Can Cooked Bananas Cause Acid Reflux?
It depends on the way you cook it. They are most alkaline when eaten raw. However, digesting raw bananas can be tough, and you may feel bloated and gassy. If you need to cook them, boiling is the best method. Boiling breaks down the starch, thus making them easier to digest.
Avoid frying them since fried foods have the worst impact on your acidity levels.
Which Banana Is the Best for Acid Reflux?
For starters, avoid unripe or overripe ones. Green bananas, in particular, are known to cause bloating and gas that may eventually lead to acid reflux.
Instead, eat them ripe — and if they belong to the burro variety, even better. Burros are rich in potassium, an essential electrolyte for preserving the pH balance of the body.
They also contain low quantities of sodium, another important electrolyte. This combo helps body pH remain alkaline, preventing acidity. Burros also contain a lot of dietary fiber, which helps the body remove toxins.

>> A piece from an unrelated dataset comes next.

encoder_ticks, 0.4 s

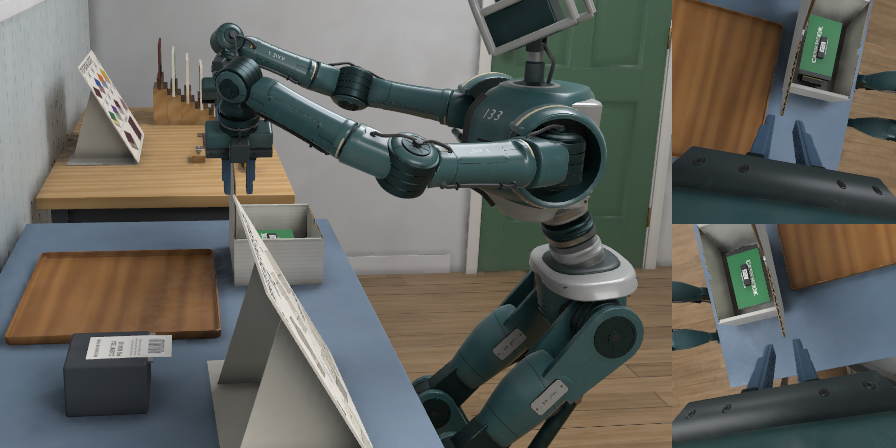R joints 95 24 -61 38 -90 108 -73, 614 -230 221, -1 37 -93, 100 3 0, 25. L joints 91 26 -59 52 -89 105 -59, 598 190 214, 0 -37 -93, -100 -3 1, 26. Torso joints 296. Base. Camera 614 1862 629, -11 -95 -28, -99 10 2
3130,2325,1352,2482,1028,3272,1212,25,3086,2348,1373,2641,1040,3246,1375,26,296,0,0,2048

You can try to relieve your acid reflux symptoms with them but avoid excessive consumption as they can also cause bloating, gas, and abdominal pain, due to the high content of insoluble fiber.
Now that you know these fruits are alkaline, you may find them more appealing. But remember that they’re not all equally alkaline. Play it safe, and grab a bite of baby (pH of 7.3) or burro bananas (pH 7.6). Remember that green ones are more acidic than ripe ones.
Cooking them increases their acidity, but boiling can help with digestion problems. Avoid eating fried ones as they will most likely give you heartburn.
Last but not least, eat them in moderation rather than in excess. They are an exceptional ingredient for smoothies and may help balance out the pH levels of other acidic fruits, like strawberries.